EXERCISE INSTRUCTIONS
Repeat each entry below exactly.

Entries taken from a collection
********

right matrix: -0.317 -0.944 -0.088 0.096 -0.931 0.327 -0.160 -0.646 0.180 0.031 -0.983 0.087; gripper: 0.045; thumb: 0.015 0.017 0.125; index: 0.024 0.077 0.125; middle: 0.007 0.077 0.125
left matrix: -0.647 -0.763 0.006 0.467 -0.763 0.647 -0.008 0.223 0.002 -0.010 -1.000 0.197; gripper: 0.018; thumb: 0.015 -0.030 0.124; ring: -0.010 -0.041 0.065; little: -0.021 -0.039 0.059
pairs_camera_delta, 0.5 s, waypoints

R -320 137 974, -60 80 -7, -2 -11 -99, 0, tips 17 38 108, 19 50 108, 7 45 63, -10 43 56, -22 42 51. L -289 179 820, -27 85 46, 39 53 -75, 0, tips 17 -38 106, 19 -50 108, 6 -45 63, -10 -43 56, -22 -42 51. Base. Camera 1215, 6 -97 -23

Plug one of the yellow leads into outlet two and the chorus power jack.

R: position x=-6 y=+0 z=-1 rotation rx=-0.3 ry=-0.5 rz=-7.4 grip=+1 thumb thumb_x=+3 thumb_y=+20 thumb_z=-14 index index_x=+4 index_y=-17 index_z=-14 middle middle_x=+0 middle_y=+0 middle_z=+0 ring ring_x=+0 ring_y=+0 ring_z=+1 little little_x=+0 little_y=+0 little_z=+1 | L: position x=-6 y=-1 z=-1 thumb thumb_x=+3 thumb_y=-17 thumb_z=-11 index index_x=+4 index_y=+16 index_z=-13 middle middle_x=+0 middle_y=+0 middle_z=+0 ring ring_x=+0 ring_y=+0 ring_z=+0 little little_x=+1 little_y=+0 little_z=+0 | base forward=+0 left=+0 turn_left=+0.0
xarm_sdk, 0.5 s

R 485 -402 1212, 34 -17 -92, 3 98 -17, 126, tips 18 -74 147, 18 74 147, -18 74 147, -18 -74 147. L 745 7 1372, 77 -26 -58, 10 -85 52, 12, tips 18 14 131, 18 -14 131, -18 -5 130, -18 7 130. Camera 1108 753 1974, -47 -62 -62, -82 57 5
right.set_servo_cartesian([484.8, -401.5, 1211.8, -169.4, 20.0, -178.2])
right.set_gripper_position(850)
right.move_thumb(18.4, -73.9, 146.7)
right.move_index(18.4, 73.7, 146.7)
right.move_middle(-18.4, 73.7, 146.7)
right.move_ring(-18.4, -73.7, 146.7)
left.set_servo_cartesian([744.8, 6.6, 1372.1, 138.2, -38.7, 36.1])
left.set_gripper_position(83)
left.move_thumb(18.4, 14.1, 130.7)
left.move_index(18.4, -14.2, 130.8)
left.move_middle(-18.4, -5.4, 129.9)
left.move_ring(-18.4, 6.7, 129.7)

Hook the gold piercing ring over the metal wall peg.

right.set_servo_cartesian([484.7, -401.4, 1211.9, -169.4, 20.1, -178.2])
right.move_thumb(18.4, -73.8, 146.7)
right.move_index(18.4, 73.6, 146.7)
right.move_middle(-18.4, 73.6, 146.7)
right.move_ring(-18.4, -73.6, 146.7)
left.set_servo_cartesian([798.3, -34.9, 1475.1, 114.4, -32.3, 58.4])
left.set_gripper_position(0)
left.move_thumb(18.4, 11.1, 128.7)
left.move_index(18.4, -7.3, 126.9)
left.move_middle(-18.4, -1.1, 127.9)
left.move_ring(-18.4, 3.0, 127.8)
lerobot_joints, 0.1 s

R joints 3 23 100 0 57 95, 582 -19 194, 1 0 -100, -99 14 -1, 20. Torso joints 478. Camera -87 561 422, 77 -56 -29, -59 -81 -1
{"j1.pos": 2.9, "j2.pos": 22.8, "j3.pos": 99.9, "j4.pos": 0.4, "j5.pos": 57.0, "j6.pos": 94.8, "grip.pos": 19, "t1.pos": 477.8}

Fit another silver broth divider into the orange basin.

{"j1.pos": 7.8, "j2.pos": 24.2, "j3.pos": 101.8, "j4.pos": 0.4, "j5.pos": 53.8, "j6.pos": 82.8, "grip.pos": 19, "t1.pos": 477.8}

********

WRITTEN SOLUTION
right matrix: -0.317 -0.944 -0.088 0.096 -0.931 0.327 -0.160 -0.646 0.180 0.031 -0.983 0.087; gripper: 0.045; thumb: 0.015 0.017 0.125; index: 0.024 0.077 0.125; middle: 0.007 0.077 0.125
left matrix: -0.647 -0.763 0.006 0.467 -0.763 0.647 -0.008 0.223 0.002 -0.010 -1.000 0.197; gripper: 0.018; thumb: 0.015 -0.030 0.124; ring: -0.010 -0.041 0.065; little: -0.021 -0.039 0.059
pairs_camera_delta, 0.5 s, waypoints

R -320 137 974, -60 80 -7, -2 -11 -99, 0, tips 17 38 108, 19 50 108, 7 45 63, -10 43 56, -22 42 51. L -289 179 820, -27 85 46, 39 53 -75, 0, tips 17 -38 106, 19 -50 108, 6 -45 63, -10 -43 56, -22 -42 51. Base. Camera 1215, 6 -97 -23

Plug one of the yellow leads into outlet two and the chorus power jack.

R: position x=-6 y=+0 z=-1 rotation rx=-0.3 ry=-0.5 rz=-7.4 grip=+1 thumb thumb_x=+3 thumb_y=+20 thumb_z=-14 index index_x=+4 index_y=-17 index_z=-14 middle middle_x=+0 middle_y=+0 middle_z=+0 ring ring_x=+0 ring_y=+0 ring_z=+1 little little_x=+0 little_y=+0 little_z=+1 | L: position x=-6 y=-1 z=-1 thumb thumb_x=+3 thumb_y=-17 thumb_z=-11 index index_x=+4 index_y=+16 index_z=-13 middle middle_x=+0 middle_y=+0 middle_z=+0 ring ring_x=+0 ring_y=+0 ring_z=+0 little little_x=+1 little_y=+0 little_z=+0 | base forward=+0 left=+0 turn_left=+0.0
xarm_sdk, 0.5 s

R 485 -402 1212, 34 -17 -92, 3 98 -17, 126, tips 18 -74 147, 18 74 147, -18 74 147, -18 -74 147. L 745 7 1372, 77 -26 -58, 10 -85 52, 12, tips 18 14 131, 18 -14 131, -18 -5 130, -18 7 130. Camera 1108 753 1974, -47 -62 -62, -82 57 5
right.set_servo_cartesian([484.8, -401.5, 1211.8, -169.4, 20.0, -178.2])
right.set_gripper_position(850)
right.move_thumb(18.4, -73.9, 146.7)
right.move_index(18.4, 73.7, 146.7)
right.move_middle(-18.4, 73.7, 146.7)
right.move_ring(-18.4, -73.7, 146.7)
left.set_servo_cartesian([744.8, 6.6, 1372.1, 138.2, -38.7, 36.1])
left.set_gripper_position(83)
left.move_thumb(18.4, 14.1, 130.7)
left.move_index(18.4, -14.2, 130.8)
left.move_middle(-18.4, -5.4, 129.9)
left.move_ring(-18.4, 6.7, 129.7)

Hook the gold piercing ring over the metal wall peg.

right.set_servo_cartesian([484.7, -401.4, 1211.9, -169.4, 20.1, -178.2])
right.move_thumb(18.4, -73.8, 146.7)
right.move_index(18.4, 73.6, 146.7)
right.move_middle(-18.4, 73.6, 146.7)
right.move_ring(-18.4, -73.6, 146.7)
left.set_servo_cartesian([798.3, -34.9, 1475.1, 114.4, -32.3, 58.4])
left.set_gripper_position(0)
left.move_thumb(18.4, 11.1, 128.7)
left.move_index(18.4, -7.3, 126.9)
left.move_middle(-18.4, -1.1, 127.9)
left.move_ring(-18.4, 3.0, 127.8)
lerobot_joints, 0.1 s

R joints 3 23 100 0 57 95, 582 -19 194, 1 0 -100, -99 14 -1, 20. Torso joints 478. Camera -87 561 422, 77 -56 -29, -59 -81 -1
{"j1.pos": 2.9, "j2.pos": 22.8, "j3.pos": 99.9, "j4.pos": 0.4, "j5.pos": 57.0, "j6.pos": 94.8, "grip.pos": 19, "t1.pos": 477.8}

Fit another silver broth divider into the orange basin.

{"j1.pos": 7.8, "j2.pos": 24.2, "j3.pos": 101.8, "j4.pos": 0.4, "j5.pos": 53.8, "j6.pos": 82.8, "grip.pos": 19, "t1.pos": 477.8}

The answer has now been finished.